With the Wii U slowly starting to make its way into more homes, there have been suggestions and murmurings that Super Mario Galaxy 3 would be the game to really push the console to the next level. But, selfishly, I'd rather see Nintendo continue to explore new territory than revisit their previous successes.
Super Mario 3D World is an incredibly underrated entry into main Mario series, and in many ways betters the Galaxy series, even if it isn't as groundbreaking in terms of level design or as innovative conceptually. Nintendo still has the creative power to take Mario in new directions, and while I'd be the first in line to pick up Super Mario Galaxy 3, I'd still rather see them continue to originate rather than rest on their laurels.
If Banjo-Threeie were to have been released back when Rare wasn't missing mostly all of its original talent, then there is no doubt in my mind that it could have been just as good as its predecessors.
However, since the release of Banjo-Tooie back in 2000, the company has gone through a series of transformations until eventually becoming Microsoft's go-to developer of underwhelming Kinect games and "consultants" for the newly reinvigorated Killer Instinct series.
If Banjo-Threeie were to ever be released these days, it seems more than likely that it would feature little of the spark of the original games and further sully the name of the iconic franchise in the minds of fans of the once beloved series.
Banjo-Kazooie: Nuts & Bolts already did a great deal of damage - I don't think Banjo fans can take much more.
For me at least, the New Super Mario Bros. series represented a laziness in Nintendo I hadn't seen up until that point.
While you could argue that the New Super Mario Bros. series was good for business, give that Nintendo were churning them out at a rate they'd never before managed to accomplish with any of their other series, it also gave us two of the weakest Mario games created by the developer in the form of New Super Mario Bros.
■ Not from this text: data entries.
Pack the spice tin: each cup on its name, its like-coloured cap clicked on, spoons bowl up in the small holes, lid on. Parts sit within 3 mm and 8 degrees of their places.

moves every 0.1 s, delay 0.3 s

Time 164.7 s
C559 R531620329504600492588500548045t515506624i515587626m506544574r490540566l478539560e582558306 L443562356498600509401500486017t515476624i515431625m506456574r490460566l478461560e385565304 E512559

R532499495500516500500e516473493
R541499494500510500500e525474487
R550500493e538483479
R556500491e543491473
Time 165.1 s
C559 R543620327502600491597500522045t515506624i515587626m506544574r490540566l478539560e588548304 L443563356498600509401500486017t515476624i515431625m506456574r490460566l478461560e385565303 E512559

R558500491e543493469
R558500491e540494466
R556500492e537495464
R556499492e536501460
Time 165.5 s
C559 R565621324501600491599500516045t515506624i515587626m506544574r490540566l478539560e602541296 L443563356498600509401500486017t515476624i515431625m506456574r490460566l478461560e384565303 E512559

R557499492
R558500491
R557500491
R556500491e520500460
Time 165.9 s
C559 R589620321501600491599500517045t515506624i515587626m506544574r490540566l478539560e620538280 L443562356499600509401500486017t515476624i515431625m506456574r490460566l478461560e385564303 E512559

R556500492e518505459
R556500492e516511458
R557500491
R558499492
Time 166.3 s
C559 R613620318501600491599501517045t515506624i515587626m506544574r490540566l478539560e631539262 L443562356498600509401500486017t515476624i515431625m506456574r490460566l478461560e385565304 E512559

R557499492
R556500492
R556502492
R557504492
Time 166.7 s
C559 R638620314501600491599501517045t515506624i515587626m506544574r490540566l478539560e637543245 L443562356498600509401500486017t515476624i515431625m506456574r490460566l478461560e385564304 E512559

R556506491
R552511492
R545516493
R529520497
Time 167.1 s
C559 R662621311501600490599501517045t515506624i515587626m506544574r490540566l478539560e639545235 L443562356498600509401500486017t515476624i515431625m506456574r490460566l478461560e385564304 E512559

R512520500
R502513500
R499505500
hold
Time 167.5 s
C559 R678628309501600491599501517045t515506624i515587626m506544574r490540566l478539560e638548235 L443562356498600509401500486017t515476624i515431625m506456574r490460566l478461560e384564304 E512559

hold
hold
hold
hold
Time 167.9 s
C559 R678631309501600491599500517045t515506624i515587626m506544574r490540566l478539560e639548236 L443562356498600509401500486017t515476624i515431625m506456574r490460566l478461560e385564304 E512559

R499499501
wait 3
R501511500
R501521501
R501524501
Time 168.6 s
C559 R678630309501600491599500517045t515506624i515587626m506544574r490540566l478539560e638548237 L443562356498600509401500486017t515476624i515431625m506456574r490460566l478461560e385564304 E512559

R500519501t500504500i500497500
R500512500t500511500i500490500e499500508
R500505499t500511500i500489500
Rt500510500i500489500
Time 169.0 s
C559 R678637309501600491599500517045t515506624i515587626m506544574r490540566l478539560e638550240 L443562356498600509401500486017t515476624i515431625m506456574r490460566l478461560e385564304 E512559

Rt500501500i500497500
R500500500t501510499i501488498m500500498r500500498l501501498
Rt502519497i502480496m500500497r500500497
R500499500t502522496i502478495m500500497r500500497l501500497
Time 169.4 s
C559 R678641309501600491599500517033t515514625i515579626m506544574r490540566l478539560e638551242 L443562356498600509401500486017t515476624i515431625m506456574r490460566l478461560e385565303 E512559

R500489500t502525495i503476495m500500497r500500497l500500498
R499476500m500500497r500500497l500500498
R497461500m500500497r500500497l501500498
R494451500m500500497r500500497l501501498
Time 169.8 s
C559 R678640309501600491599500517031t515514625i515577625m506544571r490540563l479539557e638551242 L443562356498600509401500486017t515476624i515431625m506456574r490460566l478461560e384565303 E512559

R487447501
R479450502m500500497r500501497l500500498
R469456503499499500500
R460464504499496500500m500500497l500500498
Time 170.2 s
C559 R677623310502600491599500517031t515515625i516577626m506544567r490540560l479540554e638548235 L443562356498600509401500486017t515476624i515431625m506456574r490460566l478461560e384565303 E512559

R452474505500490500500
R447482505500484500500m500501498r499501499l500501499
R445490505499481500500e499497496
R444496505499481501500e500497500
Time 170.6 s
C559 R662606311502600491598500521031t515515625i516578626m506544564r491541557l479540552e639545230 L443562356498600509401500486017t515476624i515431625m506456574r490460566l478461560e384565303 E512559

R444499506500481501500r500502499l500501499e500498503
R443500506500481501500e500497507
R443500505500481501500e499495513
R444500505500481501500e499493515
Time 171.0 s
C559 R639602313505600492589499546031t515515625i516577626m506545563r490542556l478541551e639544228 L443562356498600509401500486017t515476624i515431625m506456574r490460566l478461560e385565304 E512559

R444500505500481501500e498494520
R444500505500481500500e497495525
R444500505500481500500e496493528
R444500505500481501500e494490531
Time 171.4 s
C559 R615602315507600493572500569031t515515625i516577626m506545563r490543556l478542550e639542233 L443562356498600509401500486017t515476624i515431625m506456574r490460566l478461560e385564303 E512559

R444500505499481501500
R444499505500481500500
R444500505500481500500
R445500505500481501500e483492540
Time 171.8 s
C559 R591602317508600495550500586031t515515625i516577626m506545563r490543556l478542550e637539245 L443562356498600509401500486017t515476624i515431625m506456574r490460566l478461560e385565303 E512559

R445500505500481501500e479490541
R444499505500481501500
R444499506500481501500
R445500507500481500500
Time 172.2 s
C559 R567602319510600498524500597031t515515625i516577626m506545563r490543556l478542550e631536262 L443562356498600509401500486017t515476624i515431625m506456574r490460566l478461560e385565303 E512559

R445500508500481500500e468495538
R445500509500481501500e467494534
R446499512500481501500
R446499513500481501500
U and New Super Mario Bros. 2.
Thankfully, Nintendo has put the series to rest for a while on both its home console and handhelds. I hope it stays that way.
Yes, Pokemon Snap 2 would work well with the Wii U's touchscreen GamePad. At this point everyone has made note of this. But should they bring out a sequel? Absolutely not.
Like Battletoads and Crash Bandicoot, Pokemon Snap is yet another game that has become oddly revered as the years have gone past, seemingly due to how much of an oddity it was, or perhaps because of how popular the Pokemon anime and trading cards were.
If those who begged for a Pokemon Snap 2 were to actually return to the original game, I highly doubt they'd be so enthusiastic to see a sequel. Trundling around on a linear path taking snapshots of creatures bouncing around? How did that concept ever make it to development?
But it did and, for some reason, people loved it. I highly doubt they'd have the same feelings towards a Pokemon Snap 2, though.